From the actual data generated by the app, the researchers were able to develop an enhanced algorithm that increased the speed and accuracy of the processing time for the aggregated data in real time.

Next, the researchers wanted to assess the viability of a MyShake early earthquake alert in other parts of the world. They conducted simulations using historical data in earthquake-prone regions including Haiti, Chile, Nepal, and Sulawesi (Indonesia). They chose information from earthquakes since 1980 with a magnitude of greater than 4.0 and assumed a similar density of users as in the Los Angeles area (0.1% of the total population).

Their tests suggest that the most accurate and timely warnings occur during shallow, upper crust earthquakes in densely populated areas with many active MyShake users.

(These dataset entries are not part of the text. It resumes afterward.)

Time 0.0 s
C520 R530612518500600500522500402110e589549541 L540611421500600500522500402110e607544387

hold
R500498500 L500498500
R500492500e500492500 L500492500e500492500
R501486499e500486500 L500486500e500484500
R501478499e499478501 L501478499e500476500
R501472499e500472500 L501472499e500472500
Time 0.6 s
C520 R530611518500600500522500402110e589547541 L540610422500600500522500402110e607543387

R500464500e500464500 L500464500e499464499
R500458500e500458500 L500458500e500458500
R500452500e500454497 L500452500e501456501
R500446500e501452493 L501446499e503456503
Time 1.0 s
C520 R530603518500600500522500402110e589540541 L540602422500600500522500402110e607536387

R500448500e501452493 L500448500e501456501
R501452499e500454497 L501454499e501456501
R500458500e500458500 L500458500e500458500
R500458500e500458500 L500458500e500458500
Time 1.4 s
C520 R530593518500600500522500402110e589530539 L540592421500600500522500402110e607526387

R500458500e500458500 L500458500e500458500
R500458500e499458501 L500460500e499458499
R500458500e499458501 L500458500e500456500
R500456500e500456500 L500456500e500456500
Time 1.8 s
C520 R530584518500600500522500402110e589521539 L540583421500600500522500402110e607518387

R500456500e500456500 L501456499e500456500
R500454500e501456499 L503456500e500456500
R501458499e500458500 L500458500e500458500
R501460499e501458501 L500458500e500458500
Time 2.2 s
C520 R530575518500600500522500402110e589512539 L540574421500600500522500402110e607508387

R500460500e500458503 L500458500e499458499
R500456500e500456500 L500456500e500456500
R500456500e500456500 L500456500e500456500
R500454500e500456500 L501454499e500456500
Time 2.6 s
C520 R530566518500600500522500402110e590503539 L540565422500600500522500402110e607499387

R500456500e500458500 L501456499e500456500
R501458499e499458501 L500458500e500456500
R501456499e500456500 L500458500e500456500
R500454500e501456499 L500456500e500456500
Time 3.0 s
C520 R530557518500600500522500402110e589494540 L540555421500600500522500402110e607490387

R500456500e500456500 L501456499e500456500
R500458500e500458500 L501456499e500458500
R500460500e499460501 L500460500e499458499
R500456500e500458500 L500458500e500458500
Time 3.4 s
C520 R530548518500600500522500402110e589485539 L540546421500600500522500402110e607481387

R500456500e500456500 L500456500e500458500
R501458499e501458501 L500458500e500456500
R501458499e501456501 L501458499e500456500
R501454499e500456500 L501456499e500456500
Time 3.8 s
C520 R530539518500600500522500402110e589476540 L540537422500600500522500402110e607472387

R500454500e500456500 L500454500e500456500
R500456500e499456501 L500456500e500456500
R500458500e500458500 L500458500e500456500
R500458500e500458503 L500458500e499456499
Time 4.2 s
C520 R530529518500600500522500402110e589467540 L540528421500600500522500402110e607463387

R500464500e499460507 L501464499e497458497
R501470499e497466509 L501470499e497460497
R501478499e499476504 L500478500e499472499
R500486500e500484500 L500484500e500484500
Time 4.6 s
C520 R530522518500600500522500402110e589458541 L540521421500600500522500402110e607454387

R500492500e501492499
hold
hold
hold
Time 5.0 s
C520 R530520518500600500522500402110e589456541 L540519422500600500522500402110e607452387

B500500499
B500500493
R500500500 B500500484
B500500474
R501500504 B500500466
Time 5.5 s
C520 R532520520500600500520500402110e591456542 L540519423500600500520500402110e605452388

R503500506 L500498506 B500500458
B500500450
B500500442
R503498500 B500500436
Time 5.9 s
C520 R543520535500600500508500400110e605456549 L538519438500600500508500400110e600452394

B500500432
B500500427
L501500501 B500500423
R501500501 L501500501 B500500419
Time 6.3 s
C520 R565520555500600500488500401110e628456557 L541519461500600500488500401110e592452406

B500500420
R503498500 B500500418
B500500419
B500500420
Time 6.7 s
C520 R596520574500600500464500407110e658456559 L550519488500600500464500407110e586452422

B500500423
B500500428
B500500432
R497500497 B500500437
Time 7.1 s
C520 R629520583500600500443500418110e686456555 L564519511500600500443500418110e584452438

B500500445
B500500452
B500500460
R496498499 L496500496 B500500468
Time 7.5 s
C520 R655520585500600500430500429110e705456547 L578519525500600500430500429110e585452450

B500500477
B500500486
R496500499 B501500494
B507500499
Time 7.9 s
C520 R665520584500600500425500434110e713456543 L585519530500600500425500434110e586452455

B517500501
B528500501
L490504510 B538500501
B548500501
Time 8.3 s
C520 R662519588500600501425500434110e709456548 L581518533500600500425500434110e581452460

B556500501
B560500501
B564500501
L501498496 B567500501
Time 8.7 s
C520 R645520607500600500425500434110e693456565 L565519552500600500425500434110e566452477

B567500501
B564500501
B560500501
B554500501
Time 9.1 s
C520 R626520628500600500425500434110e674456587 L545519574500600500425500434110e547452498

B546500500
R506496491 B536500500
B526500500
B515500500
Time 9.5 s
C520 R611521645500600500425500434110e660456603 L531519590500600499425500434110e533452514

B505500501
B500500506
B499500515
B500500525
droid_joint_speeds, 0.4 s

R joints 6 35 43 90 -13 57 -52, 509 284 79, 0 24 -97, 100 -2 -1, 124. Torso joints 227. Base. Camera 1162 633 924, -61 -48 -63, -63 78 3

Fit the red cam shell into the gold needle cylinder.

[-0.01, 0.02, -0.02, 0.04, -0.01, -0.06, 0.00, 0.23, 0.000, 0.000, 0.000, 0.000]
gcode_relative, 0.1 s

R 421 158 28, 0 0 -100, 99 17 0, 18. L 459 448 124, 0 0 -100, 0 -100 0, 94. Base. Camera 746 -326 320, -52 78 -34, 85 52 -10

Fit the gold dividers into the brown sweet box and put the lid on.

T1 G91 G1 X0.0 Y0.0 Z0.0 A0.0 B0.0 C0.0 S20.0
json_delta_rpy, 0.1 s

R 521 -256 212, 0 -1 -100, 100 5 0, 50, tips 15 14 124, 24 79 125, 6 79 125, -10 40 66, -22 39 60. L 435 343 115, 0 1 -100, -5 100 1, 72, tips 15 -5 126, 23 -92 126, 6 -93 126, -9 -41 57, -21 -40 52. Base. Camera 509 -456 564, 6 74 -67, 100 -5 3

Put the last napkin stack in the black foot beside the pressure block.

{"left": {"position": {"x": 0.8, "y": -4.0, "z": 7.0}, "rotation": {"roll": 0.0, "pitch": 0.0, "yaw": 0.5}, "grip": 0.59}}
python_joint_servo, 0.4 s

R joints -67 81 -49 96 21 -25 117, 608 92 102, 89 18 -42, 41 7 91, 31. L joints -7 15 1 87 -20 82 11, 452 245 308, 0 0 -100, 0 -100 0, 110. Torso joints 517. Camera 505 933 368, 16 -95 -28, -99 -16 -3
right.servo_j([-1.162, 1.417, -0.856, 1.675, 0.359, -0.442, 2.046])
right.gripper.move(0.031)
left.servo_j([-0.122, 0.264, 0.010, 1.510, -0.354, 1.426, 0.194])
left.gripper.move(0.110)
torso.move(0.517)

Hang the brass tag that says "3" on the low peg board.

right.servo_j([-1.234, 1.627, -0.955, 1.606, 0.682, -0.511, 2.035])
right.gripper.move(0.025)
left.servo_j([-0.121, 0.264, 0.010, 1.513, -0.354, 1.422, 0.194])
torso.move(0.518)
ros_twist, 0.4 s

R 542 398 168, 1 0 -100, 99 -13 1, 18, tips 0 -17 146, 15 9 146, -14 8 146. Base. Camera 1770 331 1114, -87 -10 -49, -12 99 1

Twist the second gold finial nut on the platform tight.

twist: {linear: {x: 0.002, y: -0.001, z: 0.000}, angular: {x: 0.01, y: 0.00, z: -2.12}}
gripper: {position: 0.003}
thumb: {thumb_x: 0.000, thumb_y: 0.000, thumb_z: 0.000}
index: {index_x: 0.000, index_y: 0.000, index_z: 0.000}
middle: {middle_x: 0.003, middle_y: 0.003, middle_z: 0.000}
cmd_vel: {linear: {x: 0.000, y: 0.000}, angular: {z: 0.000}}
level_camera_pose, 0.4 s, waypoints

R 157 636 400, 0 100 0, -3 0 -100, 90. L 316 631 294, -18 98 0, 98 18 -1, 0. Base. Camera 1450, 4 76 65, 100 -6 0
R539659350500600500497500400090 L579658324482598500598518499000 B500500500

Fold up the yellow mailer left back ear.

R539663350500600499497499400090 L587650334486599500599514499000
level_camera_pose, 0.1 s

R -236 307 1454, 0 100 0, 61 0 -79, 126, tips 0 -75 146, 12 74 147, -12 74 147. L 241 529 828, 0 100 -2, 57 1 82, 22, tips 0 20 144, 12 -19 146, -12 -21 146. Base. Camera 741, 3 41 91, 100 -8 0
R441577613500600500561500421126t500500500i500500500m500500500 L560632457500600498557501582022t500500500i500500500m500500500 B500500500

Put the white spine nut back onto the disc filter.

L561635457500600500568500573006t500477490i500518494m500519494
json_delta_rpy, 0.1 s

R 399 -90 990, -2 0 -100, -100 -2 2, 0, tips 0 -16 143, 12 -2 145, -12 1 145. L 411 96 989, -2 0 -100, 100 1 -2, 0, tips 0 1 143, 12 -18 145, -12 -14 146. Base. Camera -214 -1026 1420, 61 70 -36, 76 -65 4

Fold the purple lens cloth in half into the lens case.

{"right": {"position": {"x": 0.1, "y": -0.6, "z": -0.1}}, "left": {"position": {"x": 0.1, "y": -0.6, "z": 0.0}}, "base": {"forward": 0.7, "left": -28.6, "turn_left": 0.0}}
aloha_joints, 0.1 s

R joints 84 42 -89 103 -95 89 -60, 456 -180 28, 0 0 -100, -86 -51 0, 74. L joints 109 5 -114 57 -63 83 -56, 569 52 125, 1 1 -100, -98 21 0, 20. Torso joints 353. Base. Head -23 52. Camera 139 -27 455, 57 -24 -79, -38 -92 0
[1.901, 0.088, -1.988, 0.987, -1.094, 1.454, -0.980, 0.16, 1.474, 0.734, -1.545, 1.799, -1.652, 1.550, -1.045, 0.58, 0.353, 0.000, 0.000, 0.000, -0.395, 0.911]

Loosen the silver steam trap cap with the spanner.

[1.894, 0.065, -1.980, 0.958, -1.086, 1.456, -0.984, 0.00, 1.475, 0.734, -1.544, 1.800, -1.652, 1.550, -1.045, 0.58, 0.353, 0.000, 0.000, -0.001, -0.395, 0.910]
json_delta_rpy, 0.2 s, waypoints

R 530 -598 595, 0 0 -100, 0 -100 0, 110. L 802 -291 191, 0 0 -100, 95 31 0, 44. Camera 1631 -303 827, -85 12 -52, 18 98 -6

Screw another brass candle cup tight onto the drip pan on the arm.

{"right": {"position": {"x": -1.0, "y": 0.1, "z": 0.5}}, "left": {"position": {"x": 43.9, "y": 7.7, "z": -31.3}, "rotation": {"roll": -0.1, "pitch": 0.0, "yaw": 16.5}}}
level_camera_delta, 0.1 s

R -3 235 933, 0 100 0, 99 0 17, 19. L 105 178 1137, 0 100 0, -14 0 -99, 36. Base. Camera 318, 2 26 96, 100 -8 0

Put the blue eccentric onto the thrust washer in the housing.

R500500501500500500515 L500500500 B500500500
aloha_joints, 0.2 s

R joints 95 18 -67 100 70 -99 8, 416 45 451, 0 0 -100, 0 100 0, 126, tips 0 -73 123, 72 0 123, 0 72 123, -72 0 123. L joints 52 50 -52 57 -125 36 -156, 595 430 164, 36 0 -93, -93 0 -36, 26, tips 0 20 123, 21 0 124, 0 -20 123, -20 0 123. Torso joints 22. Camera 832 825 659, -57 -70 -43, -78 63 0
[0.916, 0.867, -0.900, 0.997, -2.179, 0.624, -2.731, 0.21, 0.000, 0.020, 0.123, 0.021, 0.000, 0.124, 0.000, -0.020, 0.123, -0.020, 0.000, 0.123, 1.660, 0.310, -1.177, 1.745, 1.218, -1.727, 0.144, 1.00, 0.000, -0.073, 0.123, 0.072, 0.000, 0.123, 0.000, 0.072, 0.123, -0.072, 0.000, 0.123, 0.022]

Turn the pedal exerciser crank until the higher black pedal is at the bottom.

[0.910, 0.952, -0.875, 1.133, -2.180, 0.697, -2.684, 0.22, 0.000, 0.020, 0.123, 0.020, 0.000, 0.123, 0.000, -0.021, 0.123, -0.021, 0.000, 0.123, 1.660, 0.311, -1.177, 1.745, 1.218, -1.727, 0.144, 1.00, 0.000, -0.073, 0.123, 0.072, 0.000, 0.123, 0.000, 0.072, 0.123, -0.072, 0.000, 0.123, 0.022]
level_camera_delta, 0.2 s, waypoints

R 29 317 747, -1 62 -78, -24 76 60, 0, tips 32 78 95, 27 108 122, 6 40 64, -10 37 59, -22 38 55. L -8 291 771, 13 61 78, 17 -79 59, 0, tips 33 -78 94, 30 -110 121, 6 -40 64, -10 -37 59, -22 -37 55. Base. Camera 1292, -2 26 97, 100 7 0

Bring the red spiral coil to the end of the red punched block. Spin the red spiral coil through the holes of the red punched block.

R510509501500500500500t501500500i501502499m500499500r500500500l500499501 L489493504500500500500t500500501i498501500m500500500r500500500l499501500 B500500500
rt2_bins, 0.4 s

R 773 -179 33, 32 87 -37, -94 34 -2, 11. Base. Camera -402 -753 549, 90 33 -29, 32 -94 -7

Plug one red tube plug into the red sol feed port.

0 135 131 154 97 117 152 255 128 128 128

Areas with too few users and earthquakes that occurred off the coast usually produced a poorer estimate of the magnitude of the quakes. Adjustments to the algorithm could be made based on regional differences, like the number of active app users in an area. This possible enhancement and other potential changes will be studied in the future.

 

Users are part of the challenge

Maintaining a user base large enough to aggregate the data is another challenge.

“Earthquakes are rare,” said Kong. “People lose interest and delete the app over time. If people don’t use it, reliable detection is difficult. We are constantly working on adding a more-engaging user interface and other functions to engage the users.”

 

A MyShake Alert warns app users of imminent shaking due to an earthquake. Credit: Berkeley Seismology Lab
A MyShake Alert warns app users of imminent shaking due to an earthquake. Credit: Berkeley Seismology Lab

 

MyShake is already one of the platforms that deliver California’s ShakeAlert early earthquake warning system alerts to the public. Currently, ShakeAlert uses a network of seismic monitoring stations, or seismometers to detect quakes and send alerts to warn people. MyShake could turn every user’s phone into a mini seismometer — essentially creating an inexpensive global dense seismic network.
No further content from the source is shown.